From semi-quantitative profiling of PTEN/Akt in 27 human brains, we found that SNO-PTEN was markedly induced in the entorhinal cortices, the most vulnerable region in AD brains, as early as the MCI stage but was nearly undetectable in age-matched normal brains (NC) (Figure 1A). Although the number of specimens with matching ages is too small to conduct serious statistical analysis, SNO-PTEN was elevated in all the Lewy body and PD brains as examined by biotin-switch assays, suggesting nitrosylation of PTEN is a common denominator in these neurodegenerative disorders.

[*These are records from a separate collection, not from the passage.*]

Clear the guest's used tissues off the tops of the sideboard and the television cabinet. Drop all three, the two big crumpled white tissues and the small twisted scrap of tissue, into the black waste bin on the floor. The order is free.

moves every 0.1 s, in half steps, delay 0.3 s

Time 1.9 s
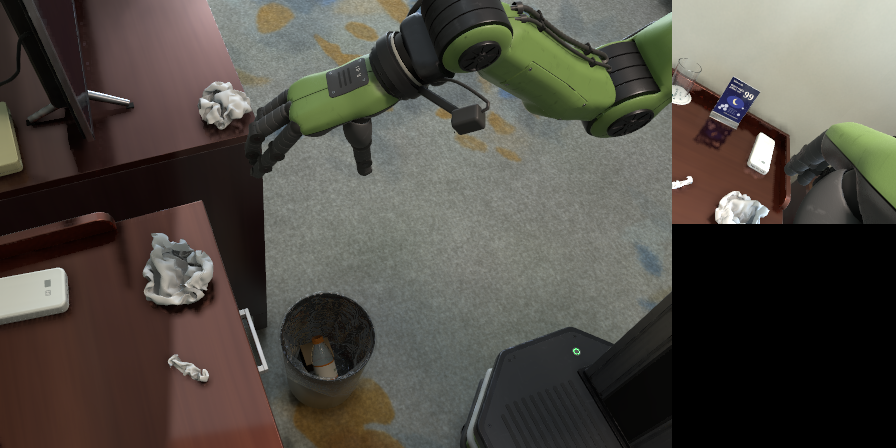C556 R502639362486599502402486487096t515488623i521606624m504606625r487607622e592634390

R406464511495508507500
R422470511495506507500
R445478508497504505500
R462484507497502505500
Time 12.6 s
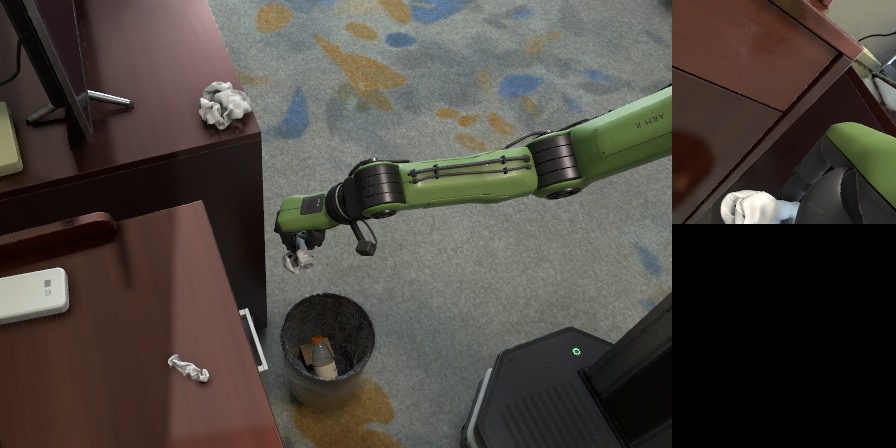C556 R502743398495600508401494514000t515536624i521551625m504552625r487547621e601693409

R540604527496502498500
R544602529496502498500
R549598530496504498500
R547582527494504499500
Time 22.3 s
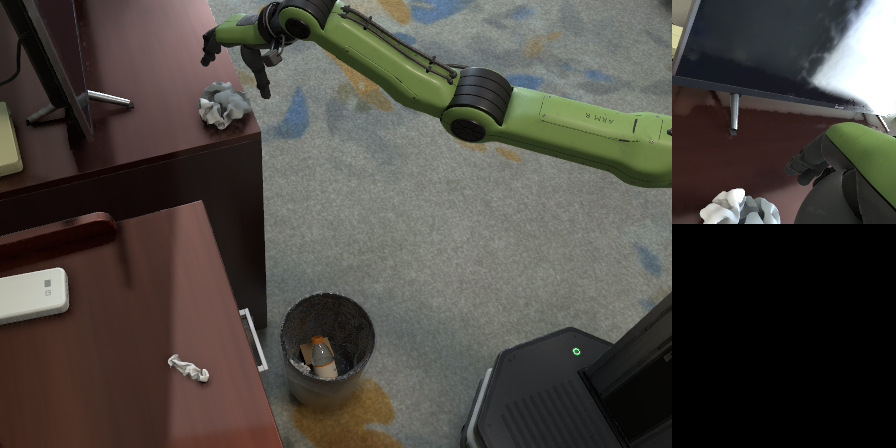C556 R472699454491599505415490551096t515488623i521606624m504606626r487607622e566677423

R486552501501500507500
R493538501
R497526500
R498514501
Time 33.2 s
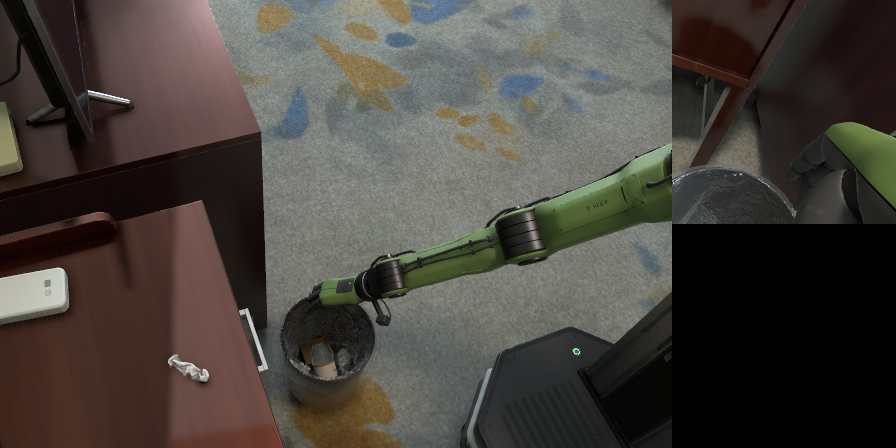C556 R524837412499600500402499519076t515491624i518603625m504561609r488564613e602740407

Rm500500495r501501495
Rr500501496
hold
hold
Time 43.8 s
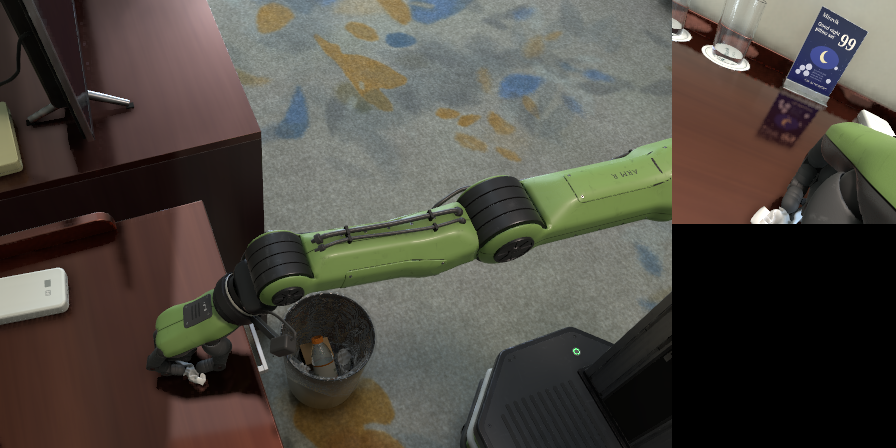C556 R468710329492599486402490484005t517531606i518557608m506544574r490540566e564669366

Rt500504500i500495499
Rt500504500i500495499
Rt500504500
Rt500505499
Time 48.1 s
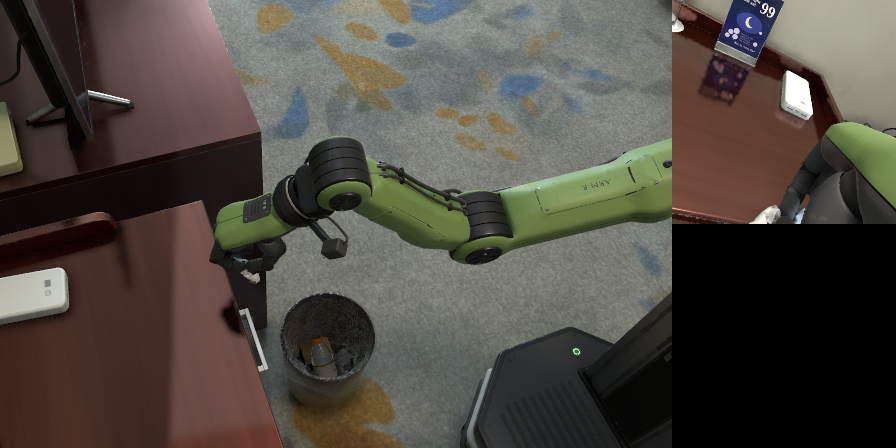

Due to the sporadic nature of AD, it is not surprising that the level of SNO-PTEN is not inversely correlated with the level of PTEN protein in each individual case. However, statistical analysis reveals a trend (Figure 1B). Most significantly, the P-Akt was increased in the MCI samples compared to NC (Figure 1C) which correlates better with the elevated SNO-PTEN but not with the reduced PTEN protein in AD stage. Further analysis using Pearson's correlation analysis method revealed that SNO-PTEN is highly positively correlated with p-Akt level (0.8992) while PTEN level is negatively correlated with p-Akt (-0.6387) in AD samples. The inverse correlation between PTEN protein levels and P-Akt (Ser473) appears to be more significant for AD/NC than for MCI/NC, suggesting that SNO-PTEN may not cause immediate protein degradation. However, the great variation of total Akt levels among the AD samples makes it difficult for a solid conclusion. Interestingly, the two AD cases (indicated by black asterisks) showing the highest levels of SNO-PTEN were also affected by cerebral infarcts (strokes); the two AD cases marked by red asterisks showed very low levels or complete loss of PTEN and low levels of Akt protein but relatively high levels of phosphorylated P-Akt. Surprisingly, we did not observe a significant change in the oxidative status of PTEN between MCI and NC sample groups (Figure 1D), as determined by a band-shift assay on non-reducing gels as described [22,23].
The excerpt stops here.